Sri Lanka's president declares emergency amid protests
Under the emergency regulations, the president can authorize detentions, taking possession of any property and the search any premises. He can also change or suspend any law
Sri Lanka's president declared a state of emergency in the island nation Saturday, a day after angry protesters demonstrated near his home demanding he resign and as plans were were made for a nationwide protest over the country's worst economic crisis in memory.
President Gotabaya Rajapaksa invoked sections of the Public Security Ordinance, which gives him authority to make regulations in the interests of public security, preservation of public order, suppression of mutiny, riot or civil commotion or for the maintenance of essential supplies.
Under the emergency regulations, the president can authorize detentions, taking possession of any property and the search any premises. He can also change or suspend any law.
The order came a day after dozens of people were arrested following protests near the president's home. There are also calls for an island-wide public protest on Sunday.
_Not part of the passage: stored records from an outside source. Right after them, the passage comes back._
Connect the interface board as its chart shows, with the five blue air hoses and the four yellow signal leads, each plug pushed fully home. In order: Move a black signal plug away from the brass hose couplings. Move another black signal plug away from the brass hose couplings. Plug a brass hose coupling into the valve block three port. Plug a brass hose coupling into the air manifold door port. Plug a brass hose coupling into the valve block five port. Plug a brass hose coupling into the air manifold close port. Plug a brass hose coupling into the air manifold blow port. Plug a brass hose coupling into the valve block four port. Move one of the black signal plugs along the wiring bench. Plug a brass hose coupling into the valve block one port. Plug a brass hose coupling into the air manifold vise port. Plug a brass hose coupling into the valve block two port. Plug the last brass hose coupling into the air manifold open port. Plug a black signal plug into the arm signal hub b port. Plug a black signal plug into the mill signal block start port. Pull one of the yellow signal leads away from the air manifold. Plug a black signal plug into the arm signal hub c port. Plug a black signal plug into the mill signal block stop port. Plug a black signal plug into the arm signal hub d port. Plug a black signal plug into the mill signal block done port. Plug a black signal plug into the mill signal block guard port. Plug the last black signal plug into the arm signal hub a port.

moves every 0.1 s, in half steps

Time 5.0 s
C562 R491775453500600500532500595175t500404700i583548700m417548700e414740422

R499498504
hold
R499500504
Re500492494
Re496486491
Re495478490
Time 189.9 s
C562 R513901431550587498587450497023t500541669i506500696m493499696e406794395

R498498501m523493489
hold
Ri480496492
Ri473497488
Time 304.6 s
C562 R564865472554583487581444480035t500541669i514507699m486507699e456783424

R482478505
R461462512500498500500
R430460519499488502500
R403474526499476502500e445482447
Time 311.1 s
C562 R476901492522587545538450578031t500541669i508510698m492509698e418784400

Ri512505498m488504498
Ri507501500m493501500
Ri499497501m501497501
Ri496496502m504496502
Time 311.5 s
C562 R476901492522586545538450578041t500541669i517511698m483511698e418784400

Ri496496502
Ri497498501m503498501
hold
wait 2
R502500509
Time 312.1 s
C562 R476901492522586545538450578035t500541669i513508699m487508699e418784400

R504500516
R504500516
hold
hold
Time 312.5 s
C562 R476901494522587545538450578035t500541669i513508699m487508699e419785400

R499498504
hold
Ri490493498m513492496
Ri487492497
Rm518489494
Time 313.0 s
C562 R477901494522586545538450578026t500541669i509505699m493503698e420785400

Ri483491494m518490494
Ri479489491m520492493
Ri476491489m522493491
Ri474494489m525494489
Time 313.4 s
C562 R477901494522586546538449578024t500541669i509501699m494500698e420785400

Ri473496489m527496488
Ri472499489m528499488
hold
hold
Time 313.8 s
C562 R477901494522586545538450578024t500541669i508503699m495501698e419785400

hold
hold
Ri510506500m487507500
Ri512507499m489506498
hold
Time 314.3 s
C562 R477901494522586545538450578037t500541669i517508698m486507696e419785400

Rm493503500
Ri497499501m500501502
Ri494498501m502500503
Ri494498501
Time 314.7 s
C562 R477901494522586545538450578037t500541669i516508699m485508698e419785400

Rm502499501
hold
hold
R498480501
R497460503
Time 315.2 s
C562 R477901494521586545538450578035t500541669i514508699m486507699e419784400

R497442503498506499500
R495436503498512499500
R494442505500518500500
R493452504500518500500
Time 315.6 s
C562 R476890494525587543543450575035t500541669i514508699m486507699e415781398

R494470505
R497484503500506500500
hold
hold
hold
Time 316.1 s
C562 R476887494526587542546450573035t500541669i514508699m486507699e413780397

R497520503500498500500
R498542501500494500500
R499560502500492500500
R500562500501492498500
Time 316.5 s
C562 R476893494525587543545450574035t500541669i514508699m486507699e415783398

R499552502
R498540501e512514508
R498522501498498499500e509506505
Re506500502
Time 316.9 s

Rajapaksa's office blamed organized extremists within the thousands of protesters for violence during Thursday night's demonstration, where police fired tear gas and a water cannon and arrested 54 people. Dozens of other people were also injured.
Nuwan Bopage, an attorney representing some of the suspects, said several of them were being taken for medical examinations for various injuries and were to appear in court Friday.
A police curfew that had been implemented in the suburbs of the capital, Colombo, was lifted Friday morning.
The protesters blame Rajapaksa for long power outages and shortages of essential goods.
Sri Lanka has huge debt obligations and dwindling foreign reserves, and its struggle to pay for imports has caused the shortages. People wait in long lines for fuel, and power is cut for several hours daily because there's not enough fuel to operate generating plants and dry weather has sapped hydropower capacity.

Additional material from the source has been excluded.